Bild: Proteste gegen die Siko 2017
München taz | Lisa Fitz hat es eilig. Eigentlich hätte sie überhaupt keine
Zeit, sagt sie. Ein Auftritt im Dorfstadl Buttlerhof in Tutzing steht heute
noch auf dem Programm der 61-jährigen Kabarettistin. Aber zur
traditionellen Demonstration gegen die Münchner Sicherheitskonferenz (SiKo)
ist sie dann doch gekommen. „Das ist schon wichtig, hier Flagge zu zeigen“,
sagt sie am Rande der Auftaktkundgebung der taz. „Der Feind ist
übermächtig, aber wenn man gar nichts tut, wird es nicht besser.“ Den
Kriegsprofiteuren und ihren Handlangern müsse immer und immer wieder die
rote Karte gezeigt werden.
Lisa Fitz ist eine von mehreren tausend Menschen, die am Samstagnachmittag
unter dem Motto „Frieden statt Nato – Nein zum Krieg!“ in der Münchner
Innenstadt demonstrieren. Die VeranstalterInnen sprechen von knapp 4.000.
„Auf der SiKo geht es weder um die friedliche Lösung von Konflikten, noch
um die Sicherheit für die Menschen auf dem Globus“, sagt Claus Schreer. Die
Konferenz sei vielmehr „ein Propaganda-Forum zur Rechtfertigung der Nato,
ihrer Kriegseinsätze und ihrer Milliarden-Ausgaben für die militärische
Aufrüstung“. Der 78-Jährige ist der Sprecher des „Aktionsbündnisses gegen
die NATO-Sicherheitskonferenz“. Seit 2002 organisiert er die zentrale
Demonstration gegen das Spektakel im Bayrischen Hof.
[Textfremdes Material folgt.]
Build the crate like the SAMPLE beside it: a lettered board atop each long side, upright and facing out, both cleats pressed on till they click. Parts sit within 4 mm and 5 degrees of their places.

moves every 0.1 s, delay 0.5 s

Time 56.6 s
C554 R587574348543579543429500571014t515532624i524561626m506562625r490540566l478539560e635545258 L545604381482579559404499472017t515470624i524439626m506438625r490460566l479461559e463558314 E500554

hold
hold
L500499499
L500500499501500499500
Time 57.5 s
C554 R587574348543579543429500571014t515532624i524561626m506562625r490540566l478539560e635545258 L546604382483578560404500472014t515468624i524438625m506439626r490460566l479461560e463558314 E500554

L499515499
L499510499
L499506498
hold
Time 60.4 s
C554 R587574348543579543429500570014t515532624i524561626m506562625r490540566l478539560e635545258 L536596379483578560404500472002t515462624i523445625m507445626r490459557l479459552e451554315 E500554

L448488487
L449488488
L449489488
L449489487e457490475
Als Peacenikevent kann die SiKo tatsächlich nicht reüssieren. Seit 1963
gibt es die Münchner Tagung, die sich damals noch „Internationale
Wehrkunde-Begegnung“ nannte. Seit ihren Anfangszeiten geprägt vom Kalten
Krieg, war sie nie unumstritten. Als halb offizielles Forum für westliche
geopolitische GroßerzählerInnen und RüstungslobbyistInnen stößt sie bis
heute bei Friedensbewegten auf heftige Kritik.
Auch in diesem Jahr nehmen neben mehr als 100 führenden
Regierungsvertretern aus aller Welt, die das mediale Bild der Konferenz
prägen, wieder zahlreiche hochrangige Militärs und hochkarätige
KonzernmanagerInnen an der Tagung teil. Ein lukratives Zusammentreffen: Für
die Rüstungsindustrie ist die Sicherheitskonferenz stets ein guter Ort zur
Geschäftsanbahnung. Das lassen sie sich auch etwas kosten: Waffenschmieden
wie Krauss-Maffei Wegmann, MBDA oder Lockheed Martin gehören traditionell
zu den Sponsoren.
## Der Bund zahlt
Obwohl sich die SiKo selbst als „unabhängig“ bezeichnet, wird ein Großteil
der Kosten von der Bundesregierung getragen. Wie aus aus der Antwort des
Verteidigungsministeriums auf eine Kleine Anfrage der Linksfraktion
hervorgeht, sponsort das Presse- und Informationsamt wie schon im Vorjahr
die vermeintliche Privatkonferenz aus einem vom Verteidigungsministerium
bereitgestellten Etat für „sicherheitspolitische Öffentlichkeitsarbeit“ m…
500.000 Euro – was etwa 30 Prozent der Gesamtkosten entsprechen soll.
Hinzu kommen personelle Unterstützungsleistungen der Bundeswehr. So sind
rund 220 Bundeswehrangehörige als HelferInnen abgestellt – von der
Transportorganisation über den Sanitätsdienst bis zu Dolmetschleistungen.
Darüber hinaus sind noch mehr als 50 Feldjäger zur Sicherstellung des
Personen- und Begleitschutzes im Einsatz.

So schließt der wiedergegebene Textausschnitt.